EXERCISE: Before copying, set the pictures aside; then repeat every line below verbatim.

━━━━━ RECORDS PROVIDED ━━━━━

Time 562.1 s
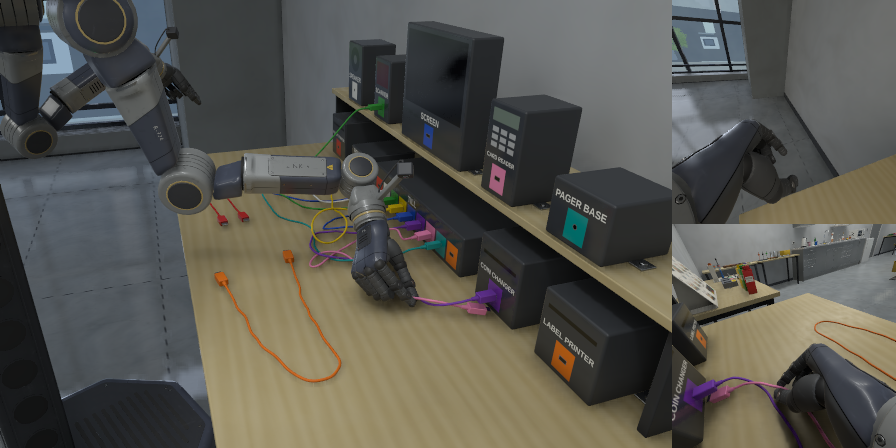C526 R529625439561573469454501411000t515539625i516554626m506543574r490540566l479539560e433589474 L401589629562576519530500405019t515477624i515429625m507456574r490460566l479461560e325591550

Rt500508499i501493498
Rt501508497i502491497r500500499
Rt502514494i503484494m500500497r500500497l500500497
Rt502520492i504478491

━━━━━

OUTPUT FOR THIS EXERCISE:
Time 562.1 s
C526 R529625439561573469454501411000t515539625i516554626m506543574r490540566l479539560e433589474 L401589629562576519530500405019t515477624i515429625m507456574r490460566l479461560e325591550

Rt500508499i501493498
Rt501508497i502491497r500500499
Rt502514494i503484494m500500497r500500497l500500497
Rt502520492i504478491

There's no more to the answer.